Intent can be imputed. Under Grokster, "an actor may be contributorily liable for intentionally encouraging direct infringement if the actor knowingly takes steps that are substantially certain to result in such direct infringement." The Court carefully examined Grokster, Napster, and Religious Technology Center v. Netcom On-Line Communication Services, Inc., 907 F. Supp. 12361 (N.D. Cal. 1995), to refine the test in the cyberspace context, and announced the following:
"[A] computer system operator can be held contributorily liable if it ‘has actual knowledge that specific infringing material is available using its system’, and can ‘take simple measures to prevent further damage’ to copyrighted works, yet continues to provide access to infringing works."
(Citations omitted.) The Court found that Google could be contributorily liable if it had knowledge that infringing images were available using its search engine and could have taken simple measures to prevent further damage to Perfect 10’s copyrighted works, yet failed to take such steps. It remanded to the District Court for further proceedings directed at the adequacy of Perfect 10’s notices to Google and Google’s responses, and a determination of whether there were reasonable and feasible means for Google to refrain from providing access to infringing images.
Vicarious Liability
One infringes vicariously by profiting from direct infringement by third parties while declining to exercise a right to stop or limit it. The Court stated that, to succeed on a claim for vicarious liability, "a plaintiff must establish that the defendant exercises the requisite control over the direct infringer and that the defendant derives a direct financial benefit from the direct infringement." As to the control element, the Court stated that "a defendant exercises control over a direct infringer when he has both a legal right to stop or limit the directly infringing conduct, as well as the practical ability to do so." Therefore, in order to prevail Perfect 10 had to demonstrate that it was likely to establish that Google has the right and ability to stop or limit the infringing activities of third-party websites, and that Google derives a direct financial benefit from such activities.
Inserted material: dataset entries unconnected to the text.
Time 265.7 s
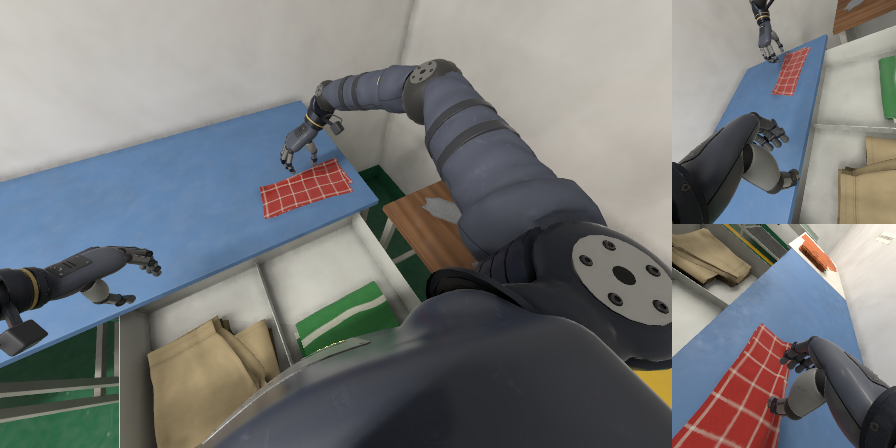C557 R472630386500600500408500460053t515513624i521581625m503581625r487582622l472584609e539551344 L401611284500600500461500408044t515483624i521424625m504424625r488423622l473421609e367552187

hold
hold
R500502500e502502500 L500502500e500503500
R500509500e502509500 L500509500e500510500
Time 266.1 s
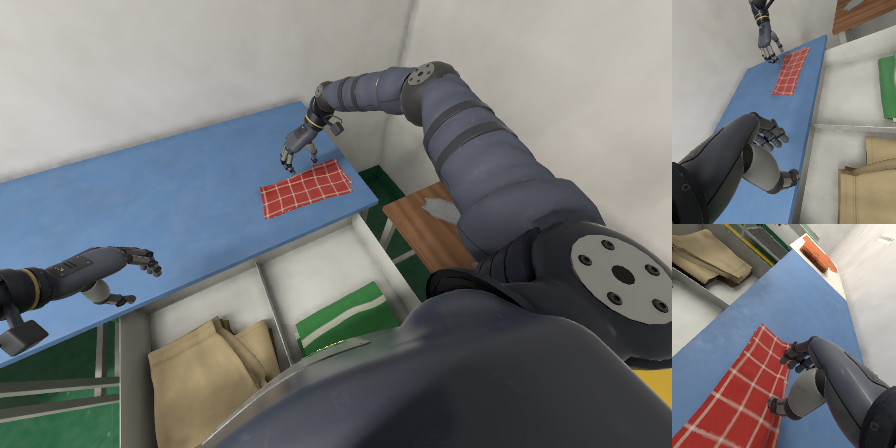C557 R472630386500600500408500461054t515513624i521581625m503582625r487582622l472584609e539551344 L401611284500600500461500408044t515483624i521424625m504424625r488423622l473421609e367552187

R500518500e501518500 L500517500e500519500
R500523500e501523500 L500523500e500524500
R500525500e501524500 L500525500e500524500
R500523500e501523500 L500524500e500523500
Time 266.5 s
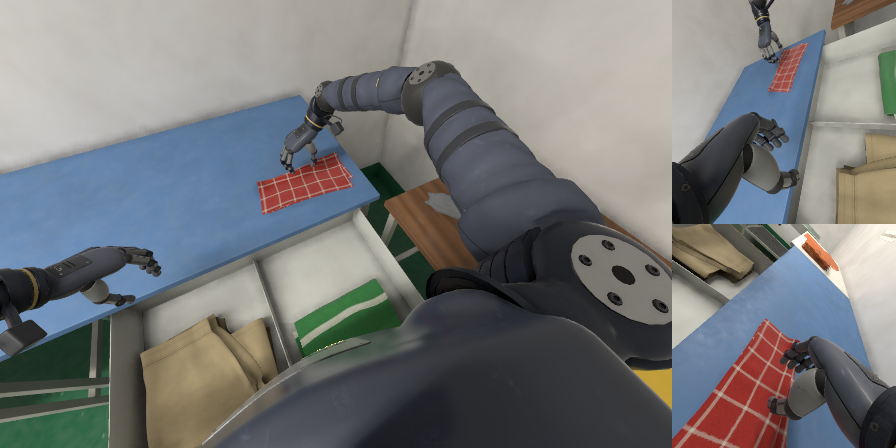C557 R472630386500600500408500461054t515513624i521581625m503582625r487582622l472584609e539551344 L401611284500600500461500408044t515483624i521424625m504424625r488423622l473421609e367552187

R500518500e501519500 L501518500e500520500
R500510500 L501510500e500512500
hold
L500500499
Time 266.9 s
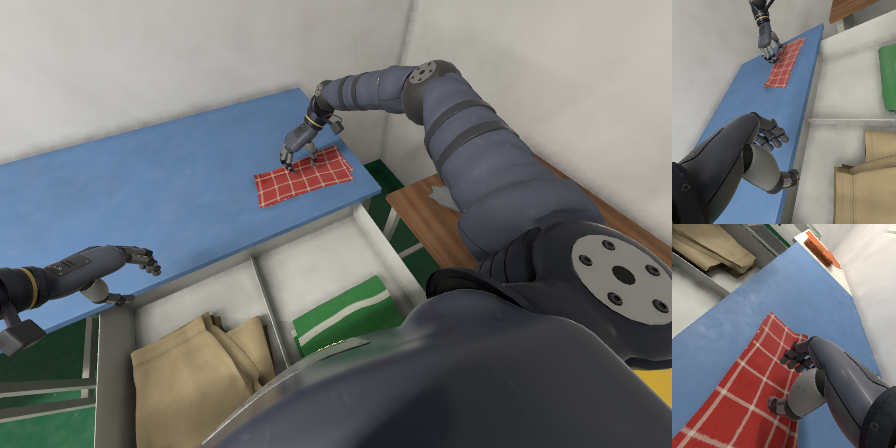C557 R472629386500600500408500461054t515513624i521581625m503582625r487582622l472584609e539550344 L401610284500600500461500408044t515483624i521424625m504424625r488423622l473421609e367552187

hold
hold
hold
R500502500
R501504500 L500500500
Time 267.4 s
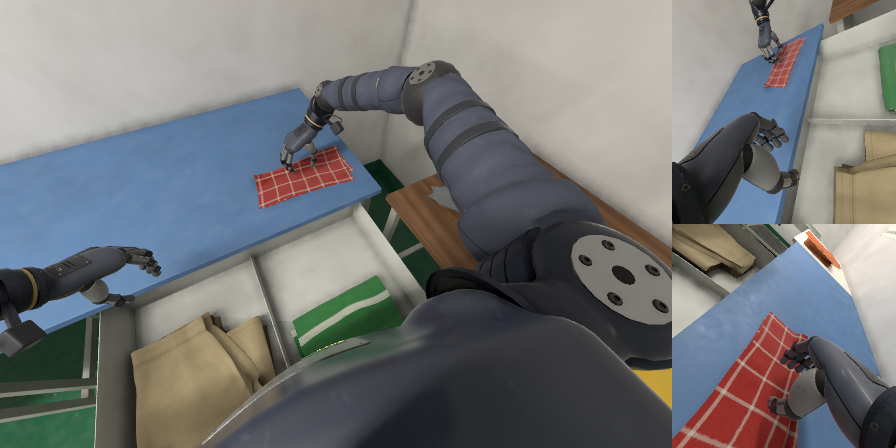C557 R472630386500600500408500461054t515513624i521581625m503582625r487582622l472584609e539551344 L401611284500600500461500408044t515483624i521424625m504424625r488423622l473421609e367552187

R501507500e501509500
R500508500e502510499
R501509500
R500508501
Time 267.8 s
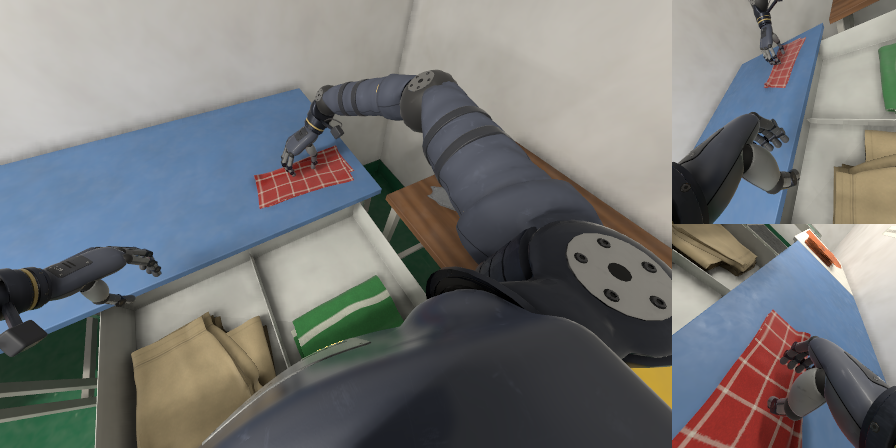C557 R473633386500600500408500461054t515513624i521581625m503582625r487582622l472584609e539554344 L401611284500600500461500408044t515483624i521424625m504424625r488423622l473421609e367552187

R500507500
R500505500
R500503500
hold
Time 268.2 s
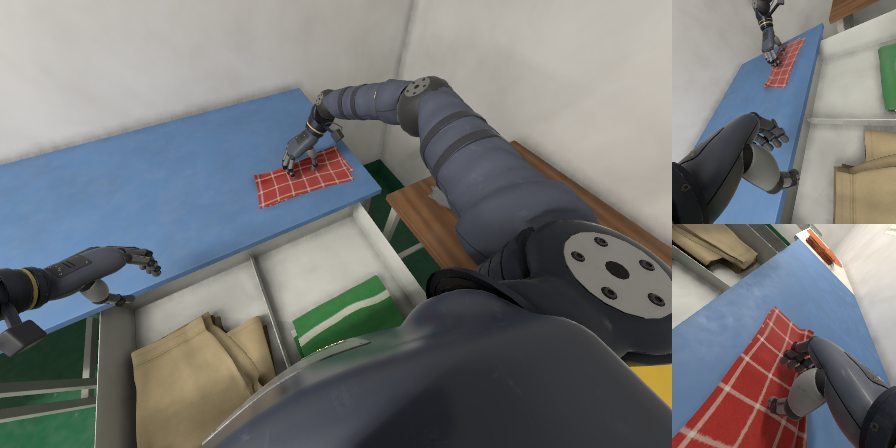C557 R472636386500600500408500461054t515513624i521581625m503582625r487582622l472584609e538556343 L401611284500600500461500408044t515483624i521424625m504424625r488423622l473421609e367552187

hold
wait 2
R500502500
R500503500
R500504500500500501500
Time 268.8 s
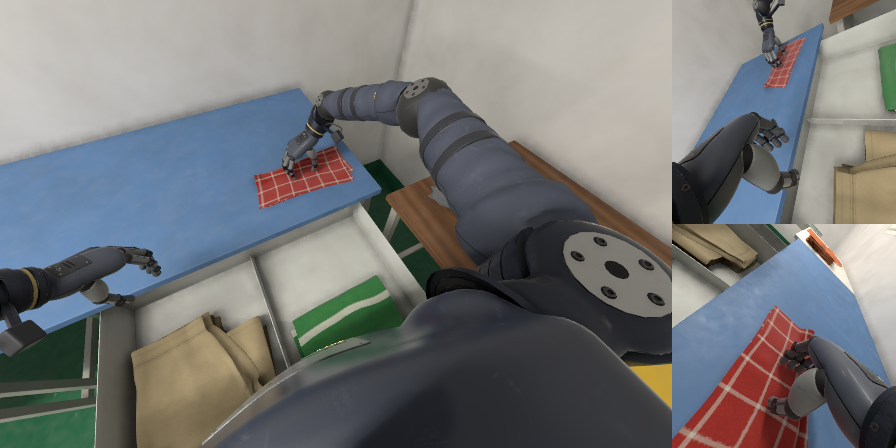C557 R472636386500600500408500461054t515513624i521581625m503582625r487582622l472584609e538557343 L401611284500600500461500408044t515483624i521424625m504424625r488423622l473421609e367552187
The Court found that Perfect 10 had not met that burden.
Google’s DMCA Defense
The Court noted that the limitations on liability in Title II of the DMCA, 17 U.S.C. § 512, protect direct infringers, as well as secondary infringers under contributory and vicarious liability theories. The parties disputed whether Perfect 10’s DMCA notices were adequate. The Court remanded back to the District Court to determine whether Perfect 10 could overcome Google’s DMCA defense.
Amazon.com
The Ninth Circuit confirmed that Perfect 10 had failed to show a likelihood of success in establishing any liability on Amazon.com’s part for direct or vicarious infringement, for essentially the same reasons Perfect 10 would not likely prevail against Google, with the exception that Amazon.com was further removed from any direct infringement liability because it did not index and store the thumbnails, and only linked to Google’s database that contained those images.
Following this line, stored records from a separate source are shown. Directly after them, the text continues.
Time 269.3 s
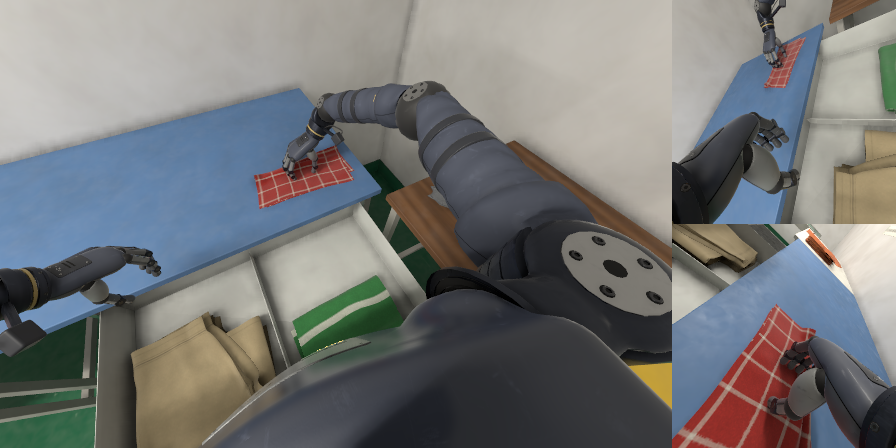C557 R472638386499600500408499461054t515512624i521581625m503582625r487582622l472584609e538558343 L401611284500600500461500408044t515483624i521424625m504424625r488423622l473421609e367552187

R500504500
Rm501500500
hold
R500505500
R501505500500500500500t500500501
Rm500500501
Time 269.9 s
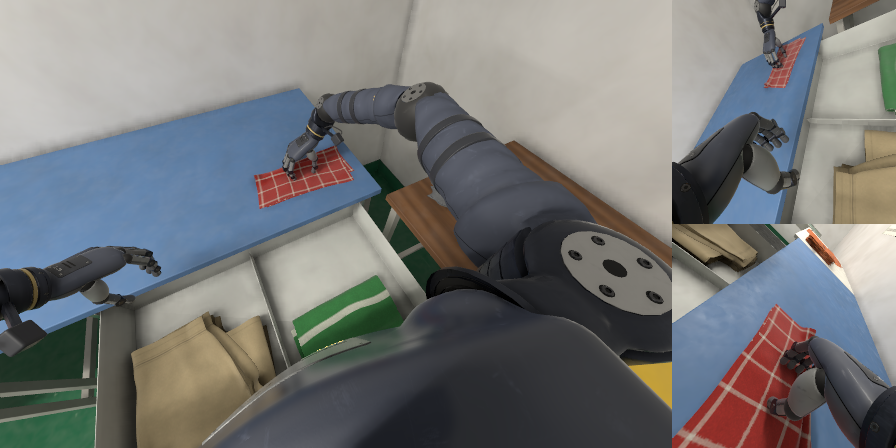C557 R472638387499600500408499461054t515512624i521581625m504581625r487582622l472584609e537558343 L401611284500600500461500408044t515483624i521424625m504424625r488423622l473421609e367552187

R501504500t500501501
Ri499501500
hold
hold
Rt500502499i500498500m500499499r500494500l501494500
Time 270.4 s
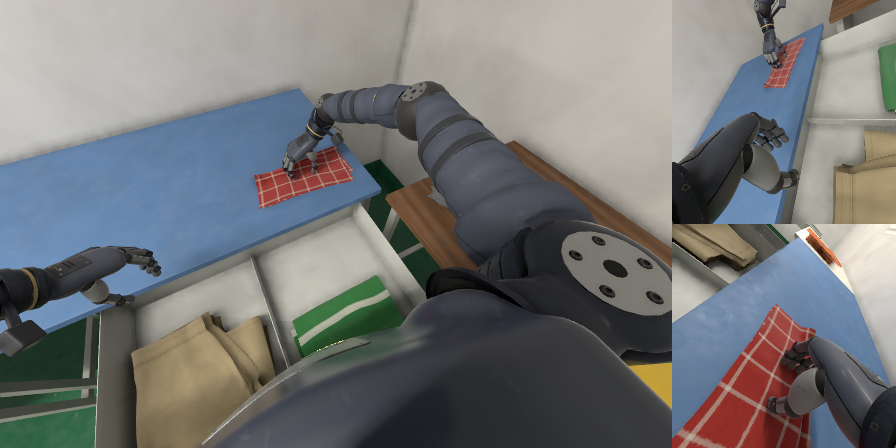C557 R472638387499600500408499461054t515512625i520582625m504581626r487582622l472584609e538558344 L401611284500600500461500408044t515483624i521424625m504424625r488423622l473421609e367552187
Like Google, however, Amazon.com might be liable for contributory infringement, but the District had failed to consider whether Amazon.com had actual knowledge that specific infringing material is available using its system, whether it could have taken simple measures to prevent further damage to copyrighted works yet continued to provide access to infringing works, and whether Amazon.com could assert a DMCA defense. The Court remanded for further consideration on these points.
Overall score: Perfect 10: 3; Search Engines: 7.